天後這時看向陌容容,才發現陌容容正盯著她,那眼神,竟是噴薄的冰冷和徹底的怨恨,她心裏一驚,忙伸手去拉陌容容的手。

“容……”

“盧櫻,你好狠的心。我娘親待你如同親人,你卻為了一己之私罔顧她的性命,你這樣的毒婦,根本不配做天後。”

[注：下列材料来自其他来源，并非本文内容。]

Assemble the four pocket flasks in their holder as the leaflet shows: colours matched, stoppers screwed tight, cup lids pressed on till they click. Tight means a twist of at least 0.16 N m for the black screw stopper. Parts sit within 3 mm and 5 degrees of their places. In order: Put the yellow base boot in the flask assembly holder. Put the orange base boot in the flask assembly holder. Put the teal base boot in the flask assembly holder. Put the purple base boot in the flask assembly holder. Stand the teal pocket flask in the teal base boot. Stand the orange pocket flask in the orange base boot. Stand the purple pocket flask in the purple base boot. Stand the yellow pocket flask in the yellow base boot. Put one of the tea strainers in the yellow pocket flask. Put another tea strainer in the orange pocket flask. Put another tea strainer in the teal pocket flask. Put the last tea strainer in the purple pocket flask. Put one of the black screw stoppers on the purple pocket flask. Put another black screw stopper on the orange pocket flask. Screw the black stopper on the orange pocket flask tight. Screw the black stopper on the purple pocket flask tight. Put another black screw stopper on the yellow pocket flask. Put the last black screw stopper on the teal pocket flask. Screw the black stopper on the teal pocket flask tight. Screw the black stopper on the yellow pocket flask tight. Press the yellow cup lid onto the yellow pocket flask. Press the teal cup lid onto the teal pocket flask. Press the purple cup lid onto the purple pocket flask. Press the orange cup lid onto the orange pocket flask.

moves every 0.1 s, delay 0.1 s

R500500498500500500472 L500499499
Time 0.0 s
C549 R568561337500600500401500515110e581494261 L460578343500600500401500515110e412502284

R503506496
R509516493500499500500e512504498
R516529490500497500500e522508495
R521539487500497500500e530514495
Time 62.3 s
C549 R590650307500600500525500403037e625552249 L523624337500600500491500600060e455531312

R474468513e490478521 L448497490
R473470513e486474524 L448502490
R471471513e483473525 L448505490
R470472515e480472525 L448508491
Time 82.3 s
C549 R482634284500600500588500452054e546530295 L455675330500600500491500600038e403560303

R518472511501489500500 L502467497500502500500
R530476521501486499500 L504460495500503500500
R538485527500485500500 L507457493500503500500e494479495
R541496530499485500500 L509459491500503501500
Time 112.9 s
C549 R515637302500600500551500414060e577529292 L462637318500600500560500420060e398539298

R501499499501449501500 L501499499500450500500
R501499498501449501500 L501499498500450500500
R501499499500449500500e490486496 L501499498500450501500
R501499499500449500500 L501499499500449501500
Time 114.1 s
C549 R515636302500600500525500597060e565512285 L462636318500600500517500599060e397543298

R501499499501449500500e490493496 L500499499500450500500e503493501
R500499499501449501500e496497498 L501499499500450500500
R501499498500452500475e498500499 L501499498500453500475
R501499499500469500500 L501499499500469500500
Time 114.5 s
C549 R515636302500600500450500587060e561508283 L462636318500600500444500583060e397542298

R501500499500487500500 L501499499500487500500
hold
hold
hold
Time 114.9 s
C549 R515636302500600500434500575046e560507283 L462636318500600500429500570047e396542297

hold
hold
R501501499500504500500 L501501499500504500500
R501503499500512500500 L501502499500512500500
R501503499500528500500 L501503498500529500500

殿內的仙婢方才已經被綏真打發了下去,聽到陌容容的話,綏真怒不可遏:“陌容容!你再說一遍看我不撕爛你的嘴。”

陌容容冷笑,壓根不理會綏真,她隻是看著天後:“你們瞞著我,卻瞞不了所有人,若不是去了一趟妖界,我到現在還被你們蒙在鼓裏,當年要不是你為了挽薑讓我娘親去攔住魔尊,她不會修為盡喪法力全無,更不會在後來死的那麼慘,這筆賬,我一定會慢慢的討回來,你們給我等著。”